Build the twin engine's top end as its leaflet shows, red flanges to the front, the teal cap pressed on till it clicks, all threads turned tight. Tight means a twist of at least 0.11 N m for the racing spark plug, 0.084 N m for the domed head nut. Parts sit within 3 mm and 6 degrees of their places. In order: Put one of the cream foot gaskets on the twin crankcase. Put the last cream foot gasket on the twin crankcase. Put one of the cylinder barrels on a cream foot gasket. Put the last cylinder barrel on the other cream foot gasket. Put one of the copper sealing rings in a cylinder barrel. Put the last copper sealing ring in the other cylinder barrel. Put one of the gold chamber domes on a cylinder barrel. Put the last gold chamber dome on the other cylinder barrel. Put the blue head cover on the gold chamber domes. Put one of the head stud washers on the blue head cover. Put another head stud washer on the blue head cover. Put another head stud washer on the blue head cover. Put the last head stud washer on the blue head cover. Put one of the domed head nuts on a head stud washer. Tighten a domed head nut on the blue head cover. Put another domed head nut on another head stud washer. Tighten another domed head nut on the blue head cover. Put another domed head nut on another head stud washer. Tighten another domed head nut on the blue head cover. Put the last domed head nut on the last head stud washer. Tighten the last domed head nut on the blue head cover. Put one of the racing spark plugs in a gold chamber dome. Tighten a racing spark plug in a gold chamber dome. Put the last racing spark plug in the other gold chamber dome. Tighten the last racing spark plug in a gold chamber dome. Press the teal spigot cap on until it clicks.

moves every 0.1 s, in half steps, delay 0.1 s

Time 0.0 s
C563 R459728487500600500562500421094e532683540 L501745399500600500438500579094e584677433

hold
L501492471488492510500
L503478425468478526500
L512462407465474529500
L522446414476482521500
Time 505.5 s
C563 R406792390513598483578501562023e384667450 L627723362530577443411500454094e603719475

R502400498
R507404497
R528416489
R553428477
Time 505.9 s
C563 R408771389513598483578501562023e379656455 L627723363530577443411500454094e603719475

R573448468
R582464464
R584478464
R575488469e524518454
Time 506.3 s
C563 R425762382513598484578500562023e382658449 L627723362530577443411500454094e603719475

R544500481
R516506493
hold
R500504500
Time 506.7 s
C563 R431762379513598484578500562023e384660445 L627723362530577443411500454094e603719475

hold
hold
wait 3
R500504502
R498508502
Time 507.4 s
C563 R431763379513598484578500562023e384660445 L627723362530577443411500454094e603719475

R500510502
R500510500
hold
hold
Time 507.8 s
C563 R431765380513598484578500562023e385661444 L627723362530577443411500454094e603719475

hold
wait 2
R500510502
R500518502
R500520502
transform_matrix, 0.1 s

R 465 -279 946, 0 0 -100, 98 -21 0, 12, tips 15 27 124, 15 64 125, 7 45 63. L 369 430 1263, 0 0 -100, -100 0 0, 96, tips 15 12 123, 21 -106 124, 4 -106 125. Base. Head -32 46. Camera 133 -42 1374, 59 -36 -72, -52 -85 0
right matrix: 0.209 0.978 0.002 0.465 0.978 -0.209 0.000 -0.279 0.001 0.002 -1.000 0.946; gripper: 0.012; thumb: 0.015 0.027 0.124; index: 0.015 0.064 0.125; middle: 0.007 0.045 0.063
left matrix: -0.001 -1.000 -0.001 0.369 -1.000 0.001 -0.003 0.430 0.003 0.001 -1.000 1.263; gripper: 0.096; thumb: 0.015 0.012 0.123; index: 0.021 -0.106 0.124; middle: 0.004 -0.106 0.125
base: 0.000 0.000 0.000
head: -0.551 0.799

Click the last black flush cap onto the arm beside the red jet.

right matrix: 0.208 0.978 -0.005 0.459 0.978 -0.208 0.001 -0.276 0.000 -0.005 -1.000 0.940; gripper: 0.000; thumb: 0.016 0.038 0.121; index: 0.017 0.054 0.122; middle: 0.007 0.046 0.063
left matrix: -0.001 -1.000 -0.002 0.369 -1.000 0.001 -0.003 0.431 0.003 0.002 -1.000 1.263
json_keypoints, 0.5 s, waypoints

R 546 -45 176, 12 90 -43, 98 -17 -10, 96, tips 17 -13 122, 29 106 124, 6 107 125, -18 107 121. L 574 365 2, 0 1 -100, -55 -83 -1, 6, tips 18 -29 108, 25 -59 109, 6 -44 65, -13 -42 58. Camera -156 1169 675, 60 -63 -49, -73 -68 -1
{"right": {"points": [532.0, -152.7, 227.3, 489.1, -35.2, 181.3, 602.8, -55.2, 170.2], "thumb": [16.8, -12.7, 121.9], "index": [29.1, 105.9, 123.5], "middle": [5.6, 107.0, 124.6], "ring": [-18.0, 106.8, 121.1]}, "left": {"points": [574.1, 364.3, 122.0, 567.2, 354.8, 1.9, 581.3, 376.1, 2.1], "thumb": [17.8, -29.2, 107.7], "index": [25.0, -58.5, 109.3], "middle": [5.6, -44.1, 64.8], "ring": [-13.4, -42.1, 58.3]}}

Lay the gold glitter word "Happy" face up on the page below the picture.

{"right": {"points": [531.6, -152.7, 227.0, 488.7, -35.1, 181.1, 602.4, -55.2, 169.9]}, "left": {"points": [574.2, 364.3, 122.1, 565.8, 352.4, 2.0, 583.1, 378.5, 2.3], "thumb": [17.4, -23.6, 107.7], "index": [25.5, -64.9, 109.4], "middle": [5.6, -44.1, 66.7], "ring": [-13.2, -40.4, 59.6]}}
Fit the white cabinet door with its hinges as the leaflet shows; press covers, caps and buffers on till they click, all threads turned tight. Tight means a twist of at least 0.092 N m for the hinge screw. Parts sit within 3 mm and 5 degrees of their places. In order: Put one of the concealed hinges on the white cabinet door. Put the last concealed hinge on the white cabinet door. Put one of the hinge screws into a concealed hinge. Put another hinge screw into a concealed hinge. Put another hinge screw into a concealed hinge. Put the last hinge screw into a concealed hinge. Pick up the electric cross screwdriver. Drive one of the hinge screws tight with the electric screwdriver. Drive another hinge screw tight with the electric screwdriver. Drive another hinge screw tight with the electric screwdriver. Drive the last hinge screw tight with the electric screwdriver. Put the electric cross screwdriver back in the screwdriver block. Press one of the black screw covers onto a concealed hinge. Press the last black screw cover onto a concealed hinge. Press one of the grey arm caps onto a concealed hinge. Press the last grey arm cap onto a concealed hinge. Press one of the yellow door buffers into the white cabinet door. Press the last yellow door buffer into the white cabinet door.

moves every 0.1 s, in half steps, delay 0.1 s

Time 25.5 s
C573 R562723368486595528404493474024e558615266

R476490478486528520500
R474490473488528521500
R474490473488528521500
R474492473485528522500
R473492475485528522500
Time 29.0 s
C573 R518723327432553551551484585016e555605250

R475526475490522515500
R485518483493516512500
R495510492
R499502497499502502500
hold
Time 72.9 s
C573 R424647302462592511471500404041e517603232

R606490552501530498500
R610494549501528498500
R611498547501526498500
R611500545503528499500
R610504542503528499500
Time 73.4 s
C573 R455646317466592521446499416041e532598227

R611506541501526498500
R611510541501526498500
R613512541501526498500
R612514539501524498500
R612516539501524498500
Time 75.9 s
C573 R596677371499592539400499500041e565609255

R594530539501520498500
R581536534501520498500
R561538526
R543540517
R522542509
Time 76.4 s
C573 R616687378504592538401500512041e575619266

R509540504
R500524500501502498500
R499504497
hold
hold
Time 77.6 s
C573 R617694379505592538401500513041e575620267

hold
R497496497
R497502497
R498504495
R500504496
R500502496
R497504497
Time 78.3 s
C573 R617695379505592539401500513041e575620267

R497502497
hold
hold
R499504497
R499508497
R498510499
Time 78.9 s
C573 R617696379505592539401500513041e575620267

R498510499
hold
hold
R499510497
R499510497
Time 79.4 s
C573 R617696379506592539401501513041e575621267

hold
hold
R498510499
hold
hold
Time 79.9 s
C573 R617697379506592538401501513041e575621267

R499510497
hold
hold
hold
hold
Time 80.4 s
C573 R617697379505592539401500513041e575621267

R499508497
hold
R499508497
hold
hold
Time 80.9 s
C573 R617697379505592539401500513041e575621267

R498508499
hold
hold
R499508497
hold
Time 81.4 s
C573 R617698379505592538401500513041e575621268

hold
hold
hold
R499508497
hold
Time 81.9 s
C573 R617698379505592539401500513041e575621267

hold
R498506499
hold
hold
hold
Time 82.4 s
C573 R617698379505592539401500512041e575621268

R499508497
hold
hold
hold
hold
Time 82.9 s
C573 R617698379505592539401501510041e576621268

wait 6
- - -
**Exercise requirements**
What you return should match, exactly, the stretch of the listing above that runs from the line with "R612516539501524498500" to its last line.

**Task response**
R612516539501524498500
Time 75.9 s
C573 R596677371499592539400499500041e565609255

R594530539501520498500
R581536534501520498500
R561538526
R543540517
R522542509
Time 76.4 s
C573 R616687378504592538401500512041e575619266

R509540504
R500524500501502498500
R499504497
hold
hold
Time 77.6 s
C573 R617694379505592538401500513041e575620267

hold
R497496497
R497502497
R498504495
R500504496
R500502496
R497504497
Time 78.3 s
C573 R617695379505592539401500513041e575620267

R497502497
hold
hold
R499504497
R499508497
R498510499
Time 78.9 s
C573 R617696379505592539401500513041e575620267

R498510499
hold
hold
R499510497
R499510497
Time 79.4 s
C573 R617696379506592539401501513041e575621267

hold
hold
R498510499
hold
hold
Time 79.9 s
C573 R617697379506592538401501513041e575621267

R499510497
hold
hold
hold
hold
Time 80.4 s
C573 R617697379505592539401500513041e575621267

R499508497
hold
R499508497
hold
hold
Time 80.9 s
C573 R617697379505592539401500513041e575621267

R498508499
hold
hold
R499508497
hold
Time 81.4 s
C573 R617698379505592538401500513041e575621268

hold
hold
hold
R499508497
hold
Time 81.9 s
C573 R617698379505592539401500513041e575621267

hold
R498506499
hold
hold
hold
Time 82.4 s
C573 R617698379505592539401500512041e575621268

R499508497
hold
hold
hold
hold
Time 82.9 s
C573 R617698379505592539401501510041e576621268

wait 6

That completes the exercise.